Use the crab dip to fill the hollows in 2 halved and stoned avocados, piling up the dip over the surface. Scatter a little diced cucumber and red pepper over the top, and serve with salad leaves and bread as a light lunch. * Make a smoked mackerel dip. Mix 125 g (4½ oz) skinless smoked mackerel fillet with the mayonnaise and yogurt, then flavour with 1 tsp horseradish sauce, the grated zest of 1 lemon and 30 g (1 oz) chopped watercress. Garnish with sprigs of watercress. This is delicious served with medium-thick slices of crisp red and green apple as crudités. * For canapés, serve the crab dip or smoked mackerel dip on rounds of cucumber, cut about 1 cm (½ in) thick. Garnish the canapés with thin julienne strips of radish or little watercress leaves.

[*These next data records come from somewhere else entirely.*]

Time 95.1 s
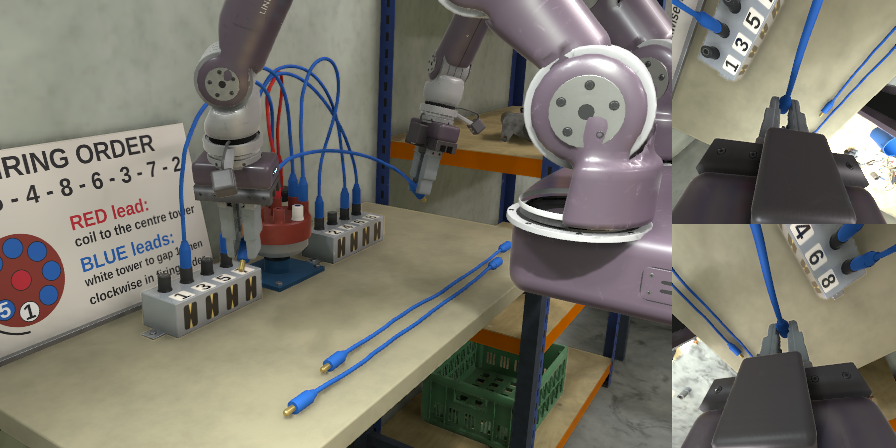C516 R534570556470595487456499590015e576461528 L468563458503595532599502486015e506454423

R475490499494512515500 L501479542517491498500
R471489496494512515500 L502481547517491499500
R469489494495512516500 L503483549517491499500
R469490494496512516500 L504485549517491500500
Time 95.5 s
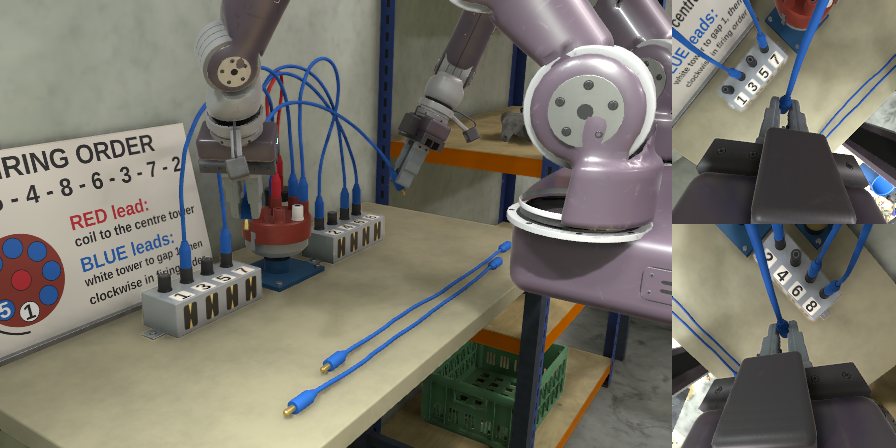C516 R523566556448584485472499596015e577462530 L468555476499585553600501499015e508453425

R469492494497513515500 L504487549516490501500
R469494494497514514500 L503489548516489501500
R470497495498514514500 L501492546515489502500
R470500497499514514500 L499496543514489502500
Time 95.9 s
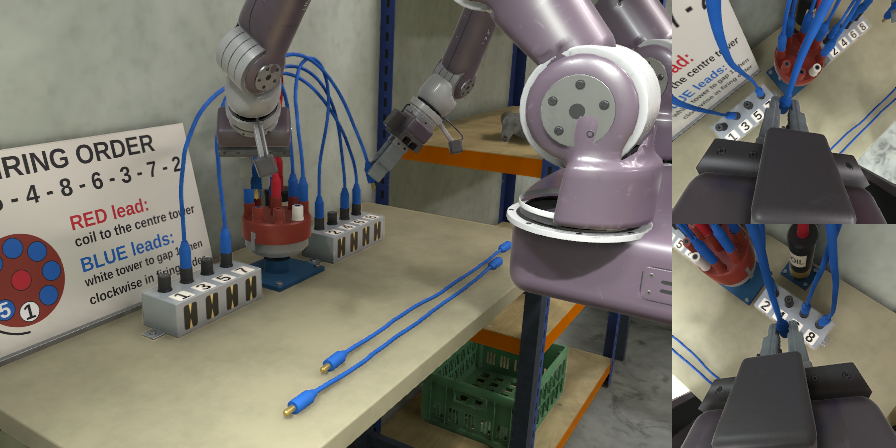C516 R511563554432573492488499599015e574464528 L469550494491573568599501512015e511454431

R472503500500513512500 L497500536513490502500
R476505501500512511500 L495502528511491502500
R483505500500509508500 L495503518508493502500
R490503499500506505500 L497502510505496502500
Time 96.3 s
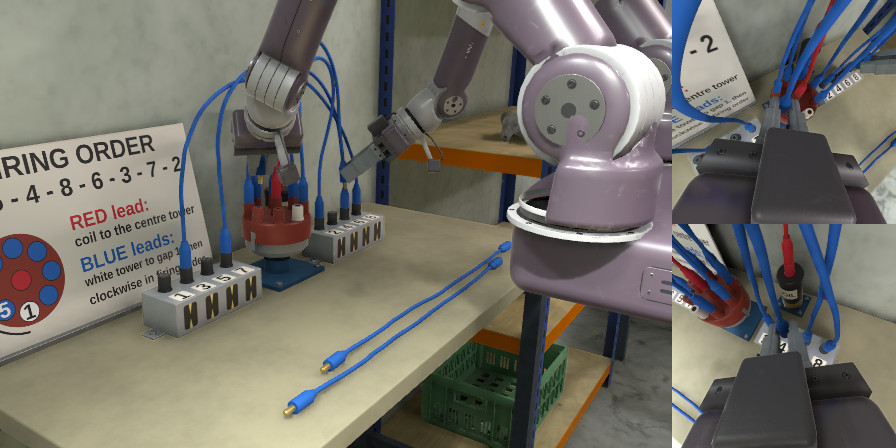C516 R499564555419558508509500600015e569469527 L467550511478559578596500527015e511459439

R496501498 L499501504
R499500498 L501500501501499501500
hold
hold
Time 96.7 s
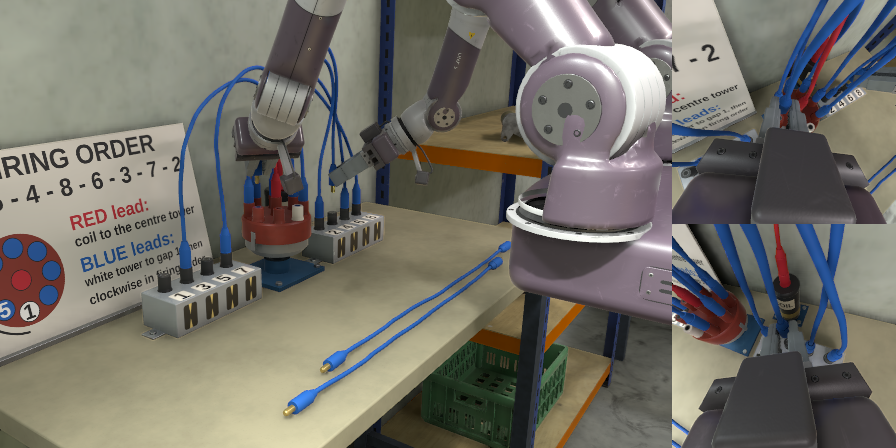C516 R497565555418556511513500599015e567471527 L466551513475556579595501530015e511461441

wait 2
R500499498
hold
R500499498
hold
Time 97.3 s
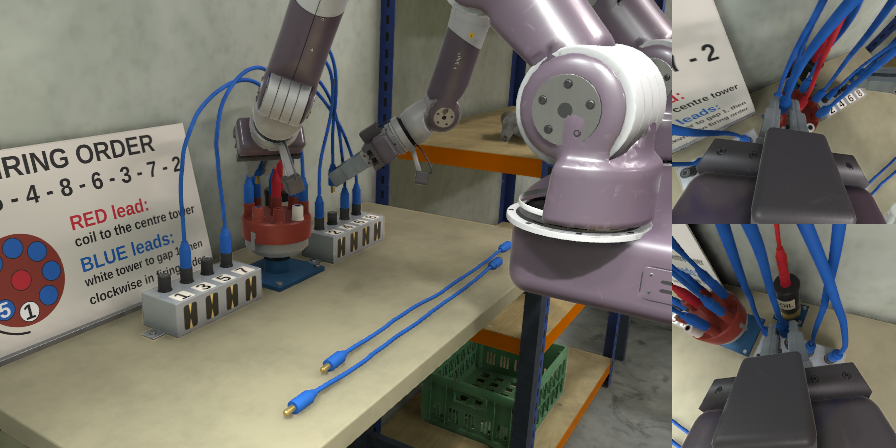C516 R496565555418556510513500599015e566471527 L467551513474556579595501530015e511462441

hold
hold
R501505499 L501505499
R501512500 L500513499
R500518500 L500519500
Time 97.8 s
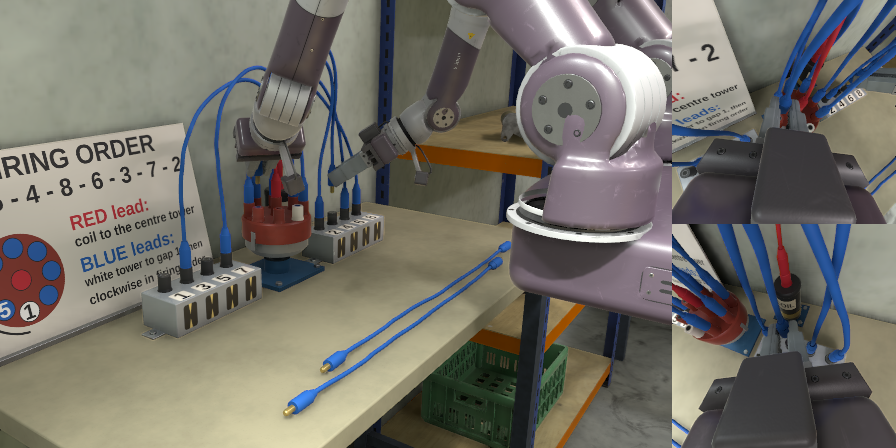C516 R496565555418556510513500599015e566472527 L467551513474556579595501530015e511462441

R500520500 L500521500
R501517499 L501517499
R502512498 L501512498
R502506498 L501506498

Crab is a good source of phosphorus, a mineral needed for the development and maintenance of healthy bones. Phosphorus also plays an important role in releasing energy from food. * Celery, first grown as a medicinal herb, only became a popular vegetable in the late 17th century. It provides potassium, and green celery sticks and leaves contain the antioxidant beta-carotene.
Excellent source of vitamin E. Good source of copper, vitamin C, zinc. Useful source of calcium, potassium.